I find that, for this element, the probability in the genes is higher than the theoretical probability. And that this difference is significant. Now, I do it for all pairs of aminoacids, in both reading frames:

>> prob_noefecto=gen2prob_noefecto(genes,codigo);
>> subplot(1,2,1)
>> imagesc(prob_noefecto(:,:,1))
>> colorbar
>> subplot(1,2,2)
>> imagesc(prob_noefecto(:,:,2))
>> colorbar

In logarithmic scale:

>> subplot(1,2,1)
imagesc(log10(prob_noefecto(:,:,1)))
colorbar
subplot(1,2,2)
imagesc(log10(prob_noefecto(:,:,2)))
colorbar


Some elements are significant, and some are not. This is compatible with randomness, but there are more significant elements than one would expect at random:
>> hist(prob_noefecto(:),20)


>> hist(log10(prob_noefecto(:)))

>> sum(probs_todas<.05)/length(probs_todas)
ans =
0.3047
>> sum(probs_todas<.01)/length(probs_todas)
ans =
0.2109

So 30% have p<0.05, and 21% have p<0.01. This suggests that there is an effect, but it might also be that some assumptions in the significance calculation are wrong.

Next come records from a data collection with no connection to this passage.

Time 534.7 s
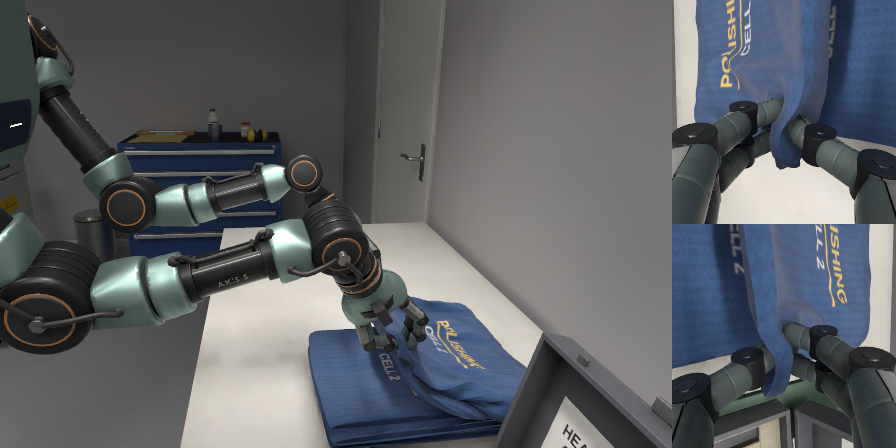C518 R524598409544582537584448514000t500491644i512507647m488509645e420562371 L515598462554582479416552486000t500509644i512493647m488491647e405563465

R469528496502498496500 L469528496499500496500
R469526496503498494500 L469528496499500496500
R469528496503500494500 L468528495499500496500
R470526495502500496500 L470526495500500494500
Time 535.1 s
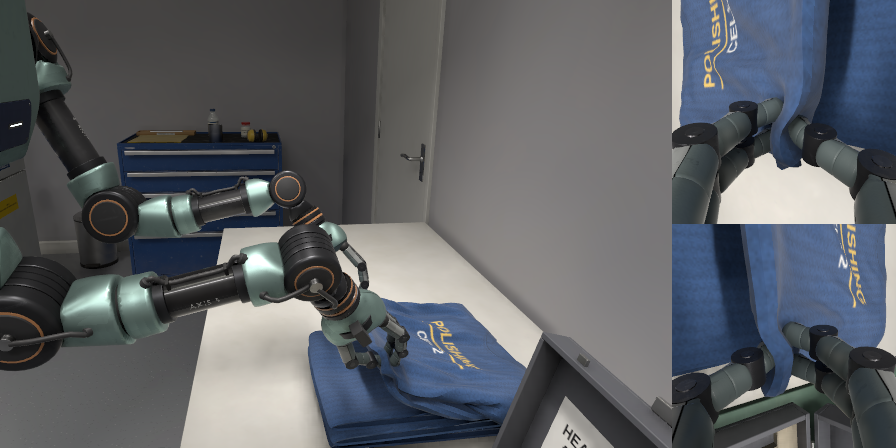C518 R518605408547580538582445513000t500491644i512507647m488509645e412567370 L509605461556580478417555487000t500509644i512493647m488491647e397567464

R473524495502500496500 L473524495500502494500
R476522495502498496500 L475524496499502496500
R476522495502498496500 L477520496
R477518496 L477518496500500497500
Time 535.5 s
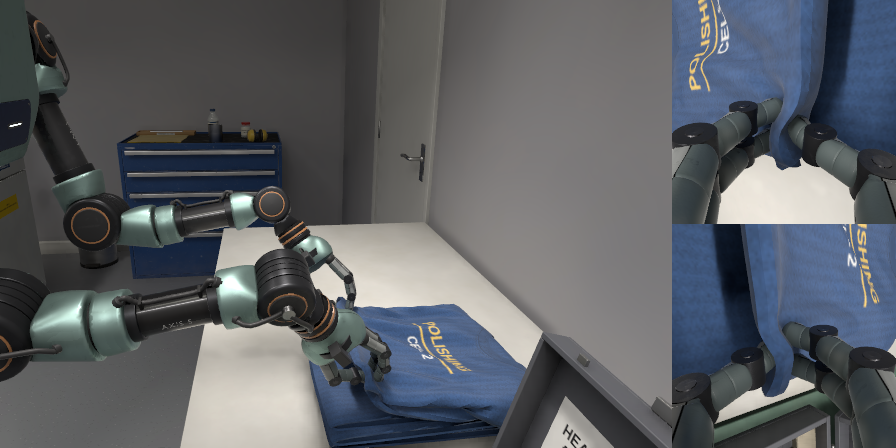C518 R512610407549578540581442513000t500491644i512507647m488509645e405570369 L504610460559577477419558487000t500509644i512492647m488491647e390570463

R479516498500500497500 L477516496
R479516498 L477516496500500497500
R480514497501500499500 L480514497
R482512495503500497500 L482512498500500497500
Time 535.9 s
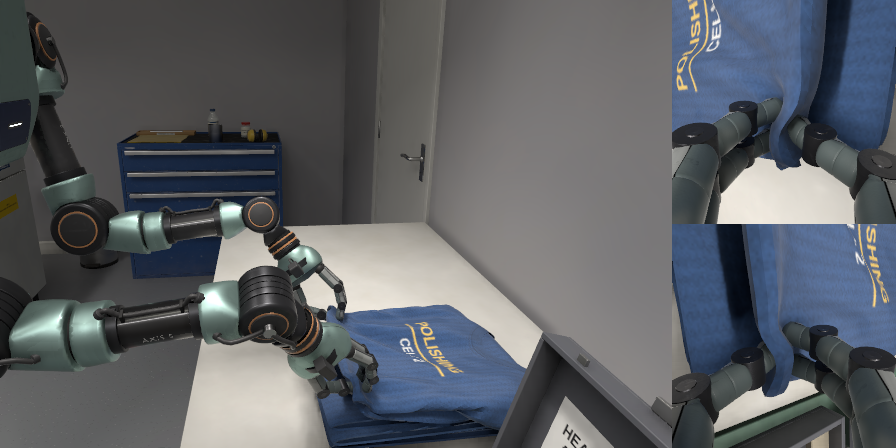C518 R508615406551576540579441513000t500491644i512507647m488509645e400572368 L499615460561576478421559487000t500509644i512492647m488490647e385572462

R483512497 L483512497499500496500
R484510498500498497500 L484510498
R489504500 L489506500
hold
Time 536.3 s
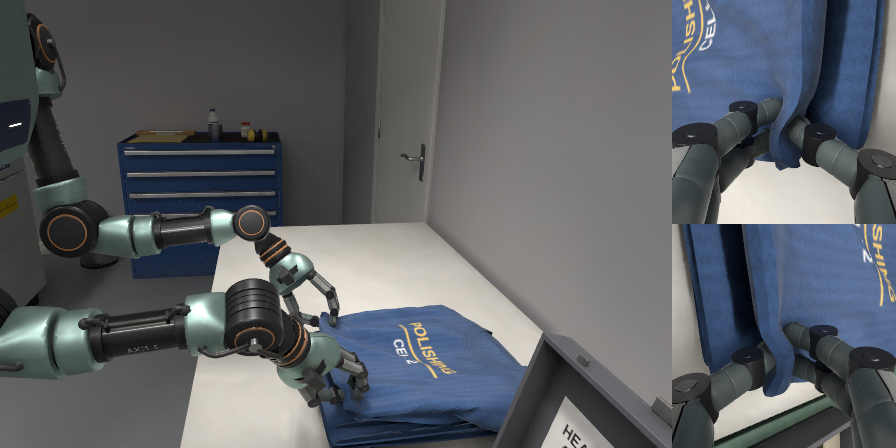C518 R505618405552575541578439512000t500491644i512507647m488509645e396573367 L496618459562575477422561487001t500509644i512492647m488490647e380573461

I check, by randomizing the order of the codons, and performing the test:

>> codones_perm=codones(randperm(length(codones)));
>> genes_perm=codones2gen(codones_perm);
>> prob_noefecto_perm=gen2prob_noefecto(genes_perm,codigo);
>> hist(prob_noefecto_perm(:),20)

>> hist(log10(prob_noefecto_perm(:)))

>> probs_todas_perm=prob_noefecto_perm(~isnan(prob_noefecto_perm));
>> sum(probs_todas_perm<.05)/length(probs_todas_perm)
ans =
0.0391
>> sum(probs_todas_perm<.01)/length(probs_todas_perm)
ans =
0.0156

This one works fine.

So I would say there is something non-random in the genome.

>> sum(probs_todas>.95)/length(probs_todas)
ans =
0.1406
>> sum(probs_todas>.99)/length(probs_todas)
ans =
0.0859

There are also more pairs of aminoacids with fewer hidden stops than expected…

Next steps:

– Look for something special in the pairs of aminoacids with significant proportion of hidden stop codons (both too many or too few). Any aminoacid specially present? Any stop codon is more likely than the other two?

– Do the study gene by gene, and see whether there are non-random differences among genes.